Notebook

Sascha Spors, Professorship Signal Theory and Digital Signal Processing, Institute of Communications Engineering (INT), Faculty of Computer Science and Electrical Engineering (IEF), University of Rostock, Germany

Data Driven Audio Signal Processing - A Tutorial with Computational Examples¶

Master Course #24512

Feel free to contact lecturer frank.schultz@uni-rostock.de

Principal Component Analysis (PCA)¶

example in 2D
data matrix with N samples in F=2 features

In [ ]:

import numpy as np
import matplotlib.pyplot as plt
from scipy.linalg import svd, diagsvd
from statsmodels.multivariate.pca import PCA

Create Data and Plot in Original Coordinate System¶

We intentionally create a mean-free data matrix X, then SVD and PCA exhibit the same concepts.

In [ ]:

# be careful when changing the seed
# SVD U and V vectors might in this case need reflections
# to match with statsmodels' results
# also when reflections occur the mapping of original data -> PC scores
# is not anymore simply explained by just rotating the data set
# hence, we should elaborate on the with_reflection = True case
with_reflection = True
if with_reflection:
    rng = np.random.default_rng(6)
    # index for specific data points to plot with specific colors
    # this helps to identify the reflection
    di1 = 12
    di2 = 80
else:
    rng = np.random.default_rng(1)
    # index for specific data points to plot with specific colors
    di1 = 12
    di2 = 91

# construct 2 features from normal PDF
mean = [0, 0]
cov = [[1.3, 0.99], [0.99, 1]]

N = 200  # no of samples
x, y = rng.multivariate_normal(mean, cov, N).T
X = np.array([x, y]).T
# the PCA assumes mean-free columns, so we explicitly design X this way
X = X - np.mean(X, axis=0)

# we could also normalize by standard deviation,
# then each column of X has unit variance and total variance of X is 2: 
if False:
    X = X / np.std(X, axis=0, ddof=1)
    print(np.var(X, axis=0, ddof=1), np.sum(np.var(X, axis=0, ddof=1)) )

F = X.shape[1]

print("X.shape", X.shape)  # (200, 2)
print("rank", np.linalg.matrix_rank(X))
print("condition number", np.linalg.cond(X))

fig = plt.figure()
ax = fig.add_subplot(111)

ax.plot(X[:, 0], X[:, 1], "x", color="gray")
ax.plot(X[di1, 0], X[di1, 1], "C1x", ms=10, mew=3)
ax.plot(X[di2, 0], X[di2, 1], "C3x", ms=10, mew=3)

ax.axis("square")
ax.set_xlim(-5, 5)
ax.set_ylim(-5, 5)
ax.set_xlabel("original feature 1")
ax.set_ylabel("original feature 2")
ax.set_title("data in original coordinate system")
ax.grid(True)
plt.savefig('slides/pca_2d_original_data.pdf', dpi=600, bbox_inches='tight')

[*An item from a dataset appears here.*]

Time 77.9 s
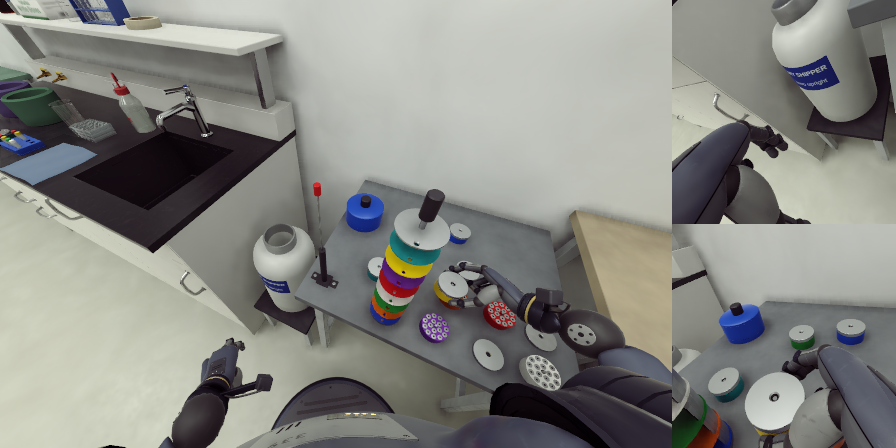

Calculate Principal Component Analysis (PCA)¶

We use abbreviation PC for principal component.

In [ ]:

# we work on matrix X directly (so standardize=False), and we already
# made it mean free above (so demean=False), normalize=False to give us
# data that is nicely connected to SVD data
# PCA from statsmodels.multivariate.pca
pca = PCA(X, ncomp=2, standardize=False, demean=False, normalize=False)
# SVD
[U, s, Vh] = svd(X, full_matrices=False)
S = diagsvd(s, F, F)
V = Vh.conj().T

pcs = U @ S  # known as PC, PC signals, PC factors, PC scores, PC features
pcl = V  # known as PC loadings, PC coefficients
# note that sometimes V.T is called loadings, coefficients
# check if statsmodels pca and our manual SVD-based PCA produce same results:
print(np.allclose(pca.scores, pcs))
print(np.allclose(pca.coeff.T, V))

Covariance Matrix Metrics¶

For mean free data matrix X whole PCA information is in the SVD, but can also be derived with a covariance matrix mindset.

In [ ]:

covX = X.T @ X
covX_N_1 = covX / (N-1)

# eigval_covX     are not necessarily sorted, eigvec_covX     might exhibit reflections
# eigval_covX_N_1 are not necessarily sorted, eigvec_covX_N_1 might exhibit reflections

[eigval_covX, eigvec_covX] = np.linalg.eig(covX)
[eigval_covX_N_1, eigvec_covX_N_1] = np.linalg.eig(covX_N_1)

In [ ]:

# should be similar vectors but with potential reflections
eigvec_covX_N_1, eigvec_covX, V

In [ ]:

# squared singular values == not necessarily sorted eig values of covX:
s**2, eigval_covX

Variances of PC Scores¶

We get variances of the PC scores / PC signals.

In [ ]:

print(np.var(pcs[:, 0], ddof=1))
print(np.var(pcs[:, 1], ddof=1))
var_pcs = np.var(pcs, axis=0, ddof=1)
# variance of PC scores == sorted eig values of covX_N_1:
var_pcs, eigval_covX_N_1

We compare with the variances of the original features.

In [ ]:

print(np.var(X[:, 0], ddof=1))
print(np.var(X[:, 1], ddof=1))
var_X = np.var(X, axis=0, ddof=1)

We don't lose variance, we just distribute it over the signals (vectors) in another way.

In [ ]:

np.sum(var_pcs), np.sum(var_X)

1st PC signal explains about 94 % of total variance.

In [ ]:

var_pcs[0] / np.sum(var_pcs) * 100

2nd PC signal explains the remaining about 6 % of total variance.

In [ ]:

var_pcs[1] / np.sum(var_pcs) * 100

Subsequently explained variance by PC scores

In [ ]:

np.cumsum(var_pcs) / np.sum(var_pcs) * 100

PC scores exhibit sorted variances compared to the original features. In this 2D example this is not too obvious, as original features also seem to be sorted from high to low variance.

In [ ]:

var_X / np.sum(var_pcs) * 100

The standard deviation - i.e. sqrt(variance) - of the orthogonal PC scores is helpful for the following.

In [ ]:

std_pcs = np.std(pcs, axis=0, ddof=1)
std_pcs, np.sqrt(var_pcs)

Directions of the PCs¶

In [ ]:

fig = plt.figure()
ax = fig.add_subplot(111)

ax.plot(X[:, 0], X[:, 1], "x", color="gray")
ax.plot(X[di1, 0], X[di1, 1], "C1x", mew=3)
ax.plot(X[di2, 0], X[di2, 1], "C3x", mew=3)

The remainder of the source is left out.